Heartland

By Sarah Smarsh. (Scribner, 304 pages, $26.)

The subtitle of Sarah Smarsh's "Heartland" is "A Memoir of Working Hard and Being Broke in the Richest Country on Earth." Her timing is impeccable, given the country's growing divide around class. Her goal is nothing less than disputing the belief that some people — specifically "white trash" — are just meant to be, that the bad choices they make regarding sex or alcohol or jobs or education are, well, practically in their DNA and not the result of cultural forces.

She writes of her family, fifth-generation wheat farmers in Kansas on her dad's side, a legacy of teenage pregnancies on her mom's side. In the United States, she writes, "the shaming of the poor is a unique form of bigotry" that has less to do with race or gender than with "what your actions have failed to accomplish — financial success within capitalism — and the related implications about your worth in a supposed meritocracy." Successful white people denigrate poor white people for their failure to succeed as they have, she contends. In other words, without race as an excuse, impoverished white people are victims of their own bad choices. And there's not much anyone can do about that, eh?

This is a provocative, well-researched book for our times. Yet one nit: Smarsh sets up this book as a note to an imaginary daughter, a childhood creation who shaped many of Smarsh's own smart decisions by prompting her to think, "What would I tell my daughter to do?" Good tactic. Except that the resulting random sentences addressed to "you" always come as a surprise, the reader not being steeped in her life-altering experience.

Smarsh does bring her insistence on maintaining this trope to a decent explanation in her final pages, but by that time it all seems a little labored.

Importantly, she acknowledges that her own success as a university professor risks undermining her message that many decisions are taken out of the hands of "white trash" who would otherwise make other choices if they could. She says people often ask, "How did you get out?" Her answer: "Mine isn't a story about a destination that was reached but rather about sacrifices I don't believe anyone, certainly no child, should ever have to make." Which is about the only thing she can say. This is a difficult, but illuminating, book for these class-riven times.

KIM ODE

Miss Kopp Just Won't Quit By Amy Stewart. (Houghton Mifflin Harcourt, 309 pages, $26.)

The fourth, funniest and best of the Miss Kopp books finds Constance Kopp at a crossroads. It's the eve of the 1916 elections and the first female deputy in Hackensack, N.J., may be out of a job, since her supportive boss is running for national office and his likely successor can't stand her. While she waits for the results of the election, though, she keeps busy with a baffling case: A man has had his wife committed to an "insane asylum" for the fourth time, despite overwhelming evidence of her sanity. What gives?
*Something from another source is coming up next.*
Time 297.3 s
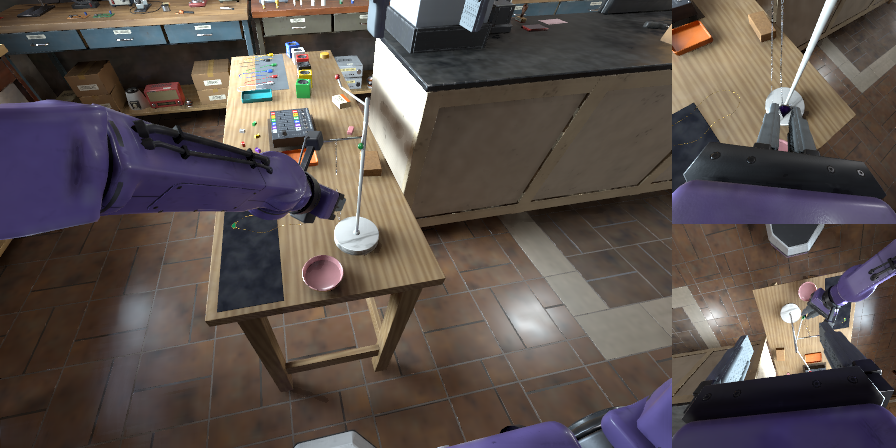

The answer, as in most of Kopp's cases, is that the wife has the misfortune of living in a time when men make all the decisions. A feminist before the word was widely used, Kopp does what she can to ease the lives of the women in the Bergen County jail, most of whom are there because they're poor or depressed, while fulfilling her deputy duties as capably as her male colleagues. Here she is, for instance, when a convict makes a break for it in the opening pages: "I did what any officer of the law would do: I tucked my handbag under my arm, gathered my skirts in my hands, and ran him down."

Kopp's first-person account is wry and un-self-pitying, despite the long odds she faces both at the job and at home, where her quirky sisters are after her to bring home more money and less notoriety. The novel is more interested in characters than plot but it's great fun — fans of the Maisie Dobbs series will love it — and a timely reminder that women have been fighting the equity battle for generations.